Biological Surveillance and Manipulation
Currently, I roll my eyes at a lot of the pandemic conspiracy theories out there. But there are some that may be true. In this case, that's not my worry, either. My worry is that we are nearing the end of the fiat currency era, the Western corporate-government empire is trying desperately to hold on to power, and the pharmaceutical industry business model is broken, probably due to the inevitable decay of technological progress associated with generations of crippling intellectual property law that protects the entire system's revenue model.
Now, consider that this is a 2018 picture of a tiny computer.
At 0.3mm, this device easily fits through most hypodermic needles. This picture from Wikipedia makes the point, pun intended. The smallest has a diametric gauge of 0.25mm.
Do you really trust all these centralized powers as we enter an age of nanotechnology of numerous kinds? Do you trust tattoos that listen to your subvocalizations? Do you have zero fear of these technologies falling into the hands of people who would be happy to absorb your land, wealth?
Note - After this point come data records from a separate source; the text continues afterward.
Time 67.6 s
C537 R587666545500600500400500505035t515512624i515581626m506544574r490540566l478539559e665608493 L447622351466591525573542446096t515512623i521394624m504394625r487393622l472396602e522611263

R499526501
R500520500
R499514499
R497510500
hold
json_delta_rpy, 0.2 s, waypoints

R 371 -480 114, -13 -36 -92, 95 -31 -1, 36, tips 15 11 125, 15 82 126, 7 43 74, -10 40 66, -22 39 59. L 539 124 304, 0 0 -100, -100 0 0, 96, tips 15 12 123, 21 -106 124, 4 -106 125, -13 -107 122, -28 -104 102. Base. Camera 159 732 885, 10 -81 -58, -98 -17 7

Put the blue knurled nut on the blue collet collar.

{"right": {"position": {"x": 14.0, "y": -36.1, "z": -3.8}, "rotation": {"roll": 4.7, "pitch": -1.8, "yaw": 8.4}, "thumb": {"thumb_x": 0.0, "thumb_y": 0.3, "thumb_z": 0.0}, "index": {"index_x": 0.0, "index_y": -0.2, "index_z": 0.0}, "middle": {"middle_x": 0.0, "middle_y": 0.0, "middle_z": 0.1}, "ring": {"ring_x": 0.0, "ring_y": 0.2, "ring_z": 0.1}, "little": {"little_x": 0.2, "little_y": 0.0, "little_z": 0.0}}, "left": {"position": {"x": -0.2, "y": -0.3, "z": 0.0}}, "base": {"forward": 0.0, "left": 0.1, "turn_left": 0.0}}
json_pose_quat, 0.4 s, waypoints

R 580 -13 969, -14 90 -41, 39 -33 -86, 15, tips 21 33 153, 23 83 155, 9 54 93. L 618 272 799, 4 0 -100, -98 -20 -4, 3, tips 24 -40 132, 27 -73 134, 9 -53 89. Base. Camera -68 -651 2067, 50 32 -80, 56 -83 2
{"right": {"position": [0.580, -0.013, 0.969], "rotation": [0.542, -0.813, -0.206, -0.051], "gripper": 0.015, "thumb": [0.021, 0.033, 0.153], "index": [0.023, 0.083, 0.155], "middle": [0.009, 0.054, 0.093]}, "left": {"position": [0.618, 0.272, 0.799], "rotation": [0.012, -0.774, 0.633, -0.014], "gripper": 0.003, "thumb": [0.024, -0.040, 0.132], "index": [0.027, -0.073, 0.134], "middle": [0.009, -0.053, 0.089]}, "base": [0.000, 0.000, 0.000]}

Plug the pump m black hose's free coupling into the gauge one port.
That future hasn't arrived. But it always does. Any mass submission to authorities with the power to engineerconsent over use of such technology has potentially existential consequences.
The Unknown Unknowns.
Since we do not know what they are, they might be nonexistent or they might be scarier than anything we've listed thus far. There may be long term epigenetic responses that could produce all manner of health problems down the road, like an urge to listen to only elevator music or even death. The mRNA technology described by its manufacturers as functioning "very much like an operating system on a computer" really could lead to bioweapons we've not even imagined. I know, you've already started to imagine them. That's part of the problem.
In Summary
To me, the risk profile of this mass vaccination program looks not simply bad, but terrifying. But if you don't trust my analysis (please comment or link to better analysis, pro or con), consider that there are many experts in virology, vaccines, and related fields whose opinions are negative to extremely negative.
Virologist Sucharit Bhakdi: "Healthy people aren't dangerous," but the vaccine campaign is "extremely dangerous".
Former Pfizer (CSO and VP) Head of Allergy and Respiratory Research, Dr. Mike Yeadon, is terrified of the COVID-19 vaccine campaign.
Vaccine developer Geert Vanden Bossce (homepage): "As mass vaccination campaigns have started in the vulnerable population, not only vaccinated subjects but also not yet vaccinated younger age groups will become a breeding ground for new infectious variants. There can be no doubt that continued mass vaccination campaigns will enable new, more infectious viral variants to become increasingly dominant and ultimately result in a dramatic incline in new cases despite enhanced vaccine coverage rates."
What motivated me to dig further into the mass vaccination campaign to begin with was a tearful message from a vaccine manufacturer saying that this may be the greatest human disaster in history. They might all be wrong. I hope they are. But we are moving into all this without the time to fully understand it. We need to talk more about the risks, though it might already be too late to stop some or the impacts.